McCoy takes another swig from his bottle before he remembers that that’s a very bad idea. He glares at it, clearly torn between keeping his mouth busy with things that aren’t taking Jim up on his offer and staying clear headed, the better to resist taking Jim up on his offer. If it can even be called an offer.
Fuck it. McCoy takes another gulp, watching Jim out of the corner of his eye, who is in turn avidly watching the play of muscles in McCoy’s throat as he swallows. The look on his face is the best argument he’s made so far and McCoy swallows again, even though his bottle is empty.
“Have you ever done this?” Jim’s head swings up at the question in that loose, exaggerated way that means he can still walk, but probably not in a straight line.
“Fucked? Yeah, I think I’ll manage.”
Some people are happy drunks, some people are mean drunks; Jim, when he’s drunk is just Jim, only more so. You ply a horny Jim Kirk with alcohol, you just get a hornier Jim Kirk. God help you. You get a morose Jim drunk and the results were downright maudlin. Jim never drinks to forget, it never works. Elephants and Jim Kirk, they remember.

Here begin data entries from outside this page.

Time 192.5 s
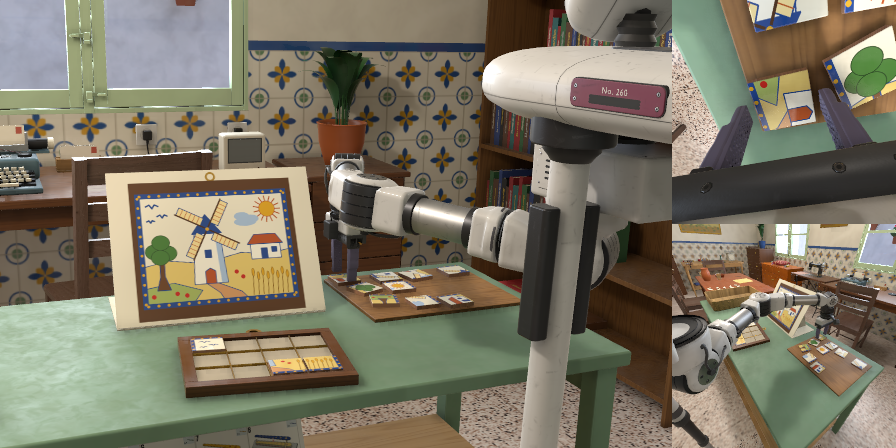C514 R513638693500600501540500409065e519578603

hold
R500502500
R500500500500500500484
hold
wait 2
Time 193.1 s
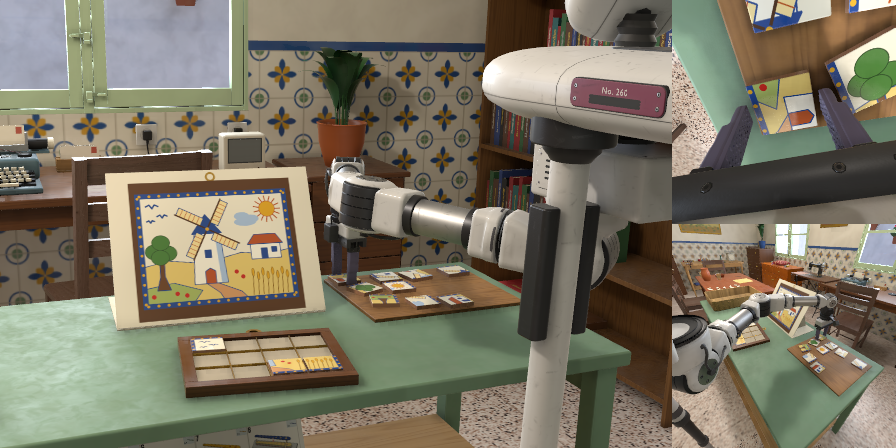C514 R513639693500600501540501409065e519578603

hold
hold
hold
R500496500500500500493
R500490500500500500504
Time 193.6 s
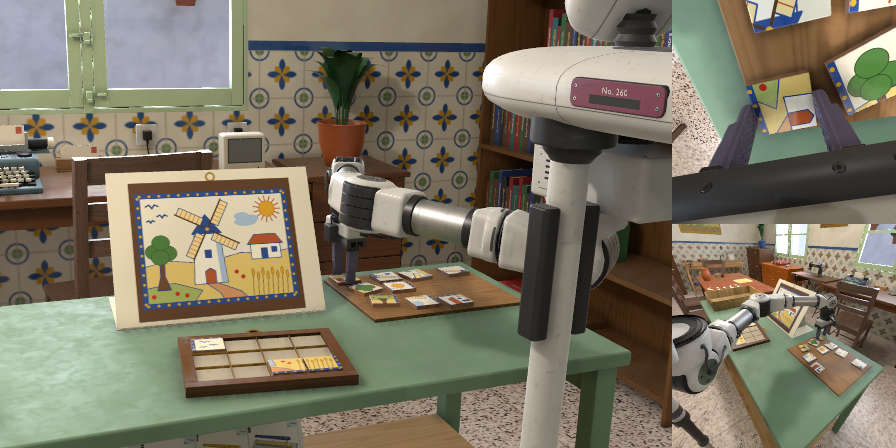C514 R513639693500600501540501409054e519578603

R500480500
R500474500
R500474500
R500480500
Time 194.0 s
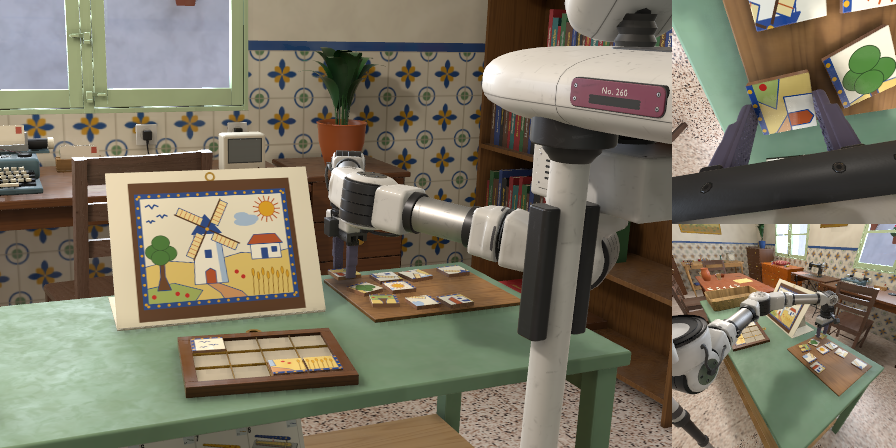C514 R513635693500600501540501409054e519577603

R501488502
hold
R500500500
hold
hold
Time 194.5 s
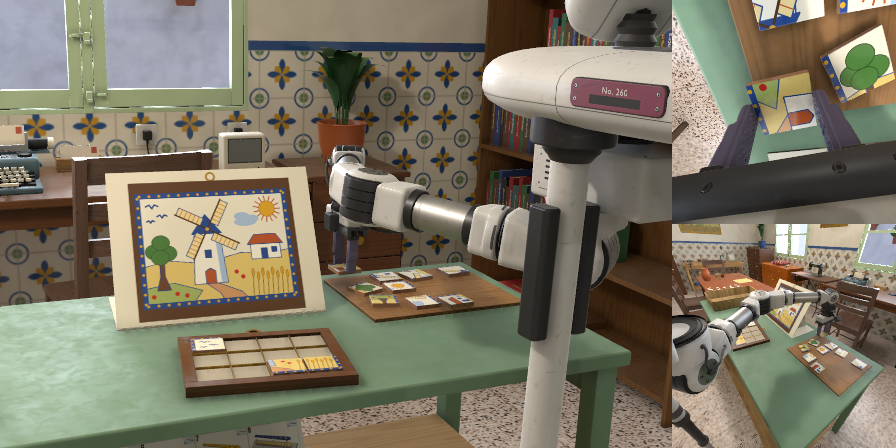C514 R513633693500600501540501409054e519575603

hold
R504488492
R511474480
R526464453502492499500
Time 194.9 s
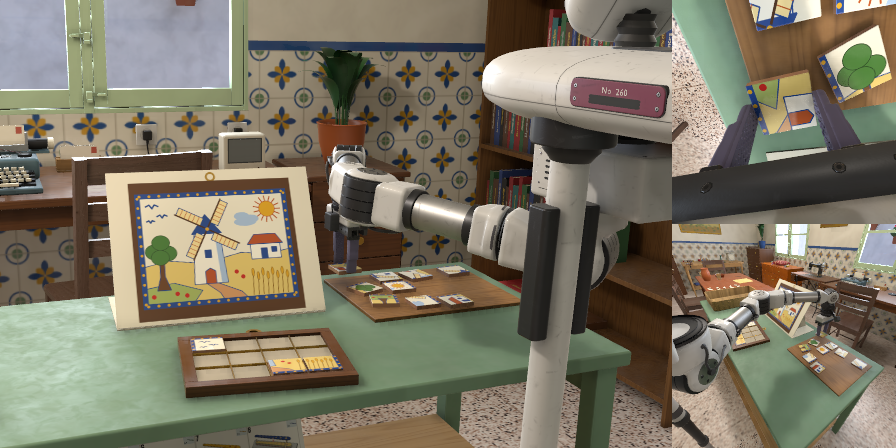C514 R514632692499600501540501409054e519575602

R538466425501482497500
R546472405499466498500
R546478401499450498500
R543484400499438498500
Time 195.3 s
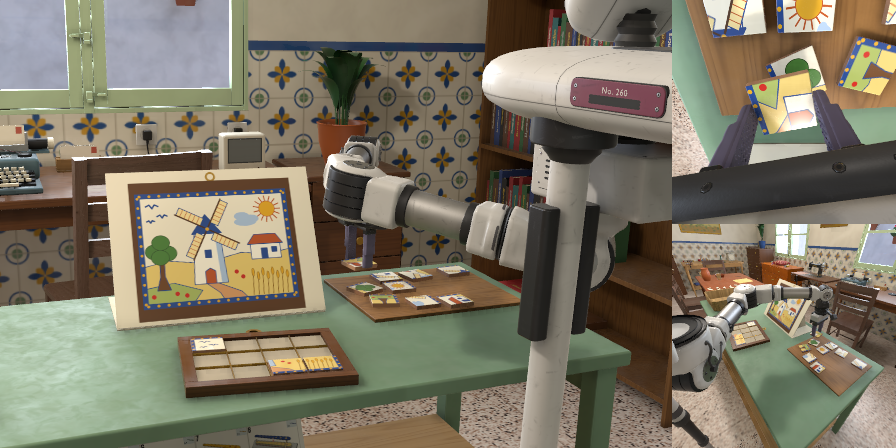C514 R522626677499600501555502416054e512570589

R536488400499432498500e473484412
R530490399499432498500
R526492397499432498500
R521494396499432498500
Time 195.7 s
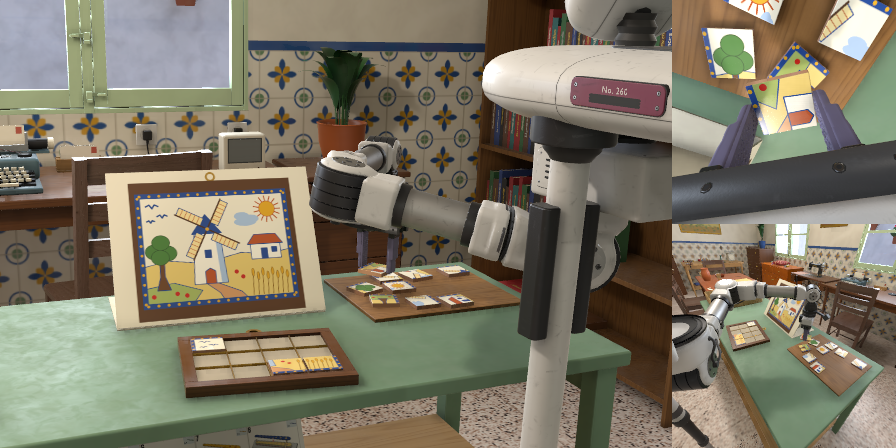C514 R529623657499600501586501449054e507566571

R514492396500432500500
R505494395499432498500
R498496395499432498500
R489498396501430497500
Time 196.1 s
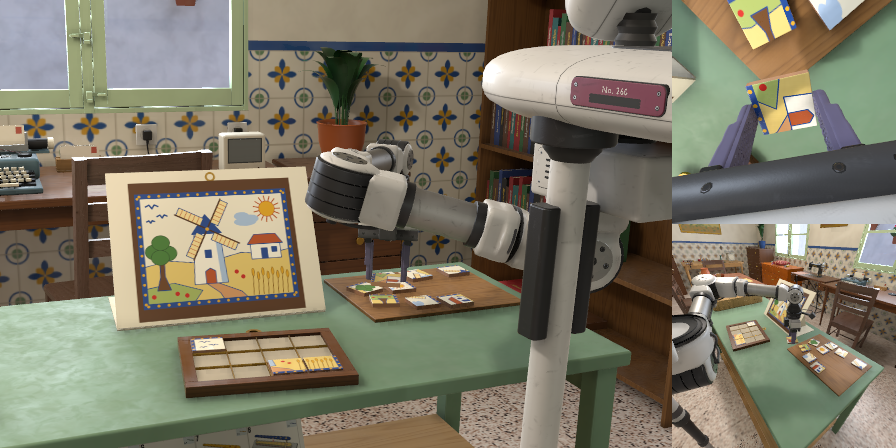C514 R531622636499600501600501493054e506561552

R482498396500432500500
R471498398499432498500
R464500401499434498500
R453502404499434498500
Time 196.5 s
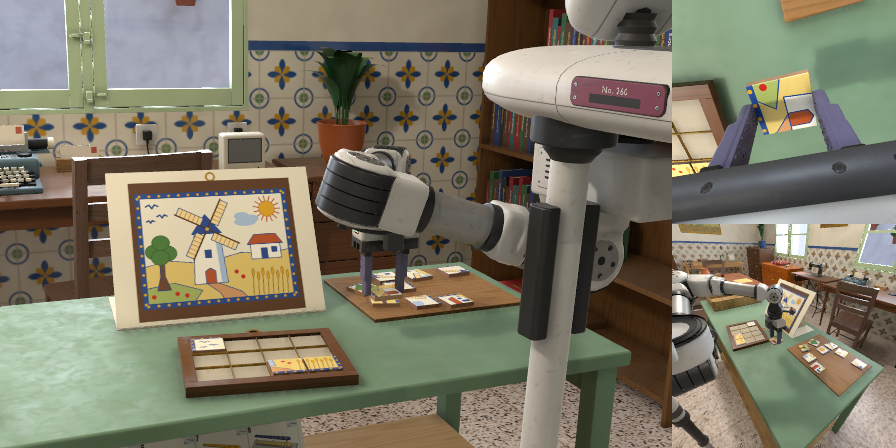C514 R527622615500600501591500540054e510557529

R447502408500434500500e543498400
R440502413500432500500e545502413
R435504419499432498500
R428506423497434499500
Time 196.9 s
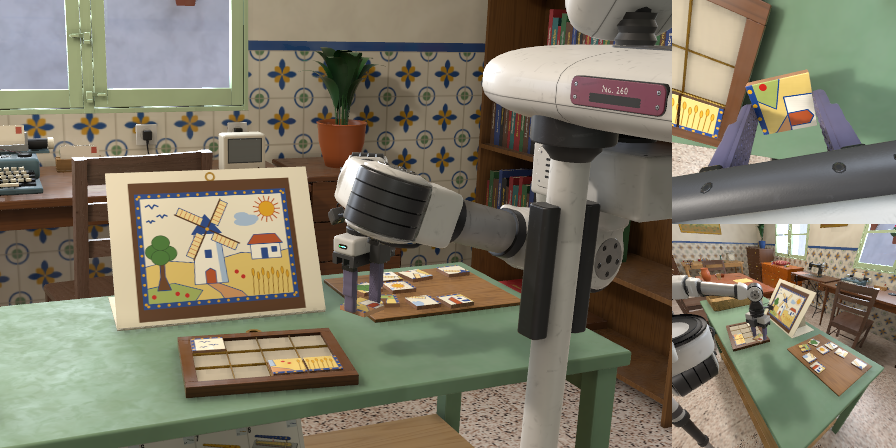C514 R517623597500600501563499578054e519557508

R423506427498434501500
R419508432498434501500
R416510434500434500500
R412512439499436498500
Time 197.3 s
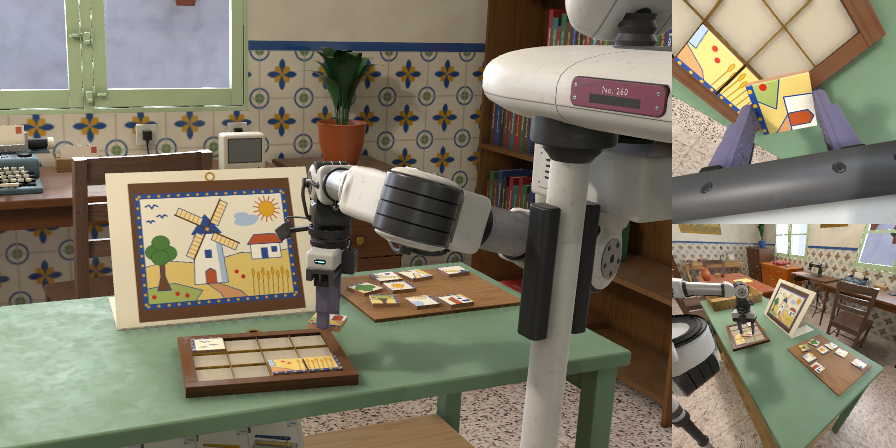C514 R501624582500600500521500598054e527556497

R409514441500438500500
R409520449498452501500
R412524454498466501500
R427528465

All this to say that whether McCoy has this conversation now, or he has it next Wednesday, he will be having it. Hoping that Jim goes home and sleeps it off is like hoping for a pet unicorn. It ain’t gonna happen. If Jim wants to fuck him now, it’s a pretty safe bet that Jim wanted to fuck him five hours ago, when they were sitting in Xeno-anthropology and he was drawing large breasted stick figures going down on each other.
When McCoy is silent for too long, Jim nudges him with his elbow. “You can’t tell me you haven’t thought about it.”
“Dammit, if I had sex with everyone I’d ever though about fucking, my dick would fall off from sheer exhaustion.”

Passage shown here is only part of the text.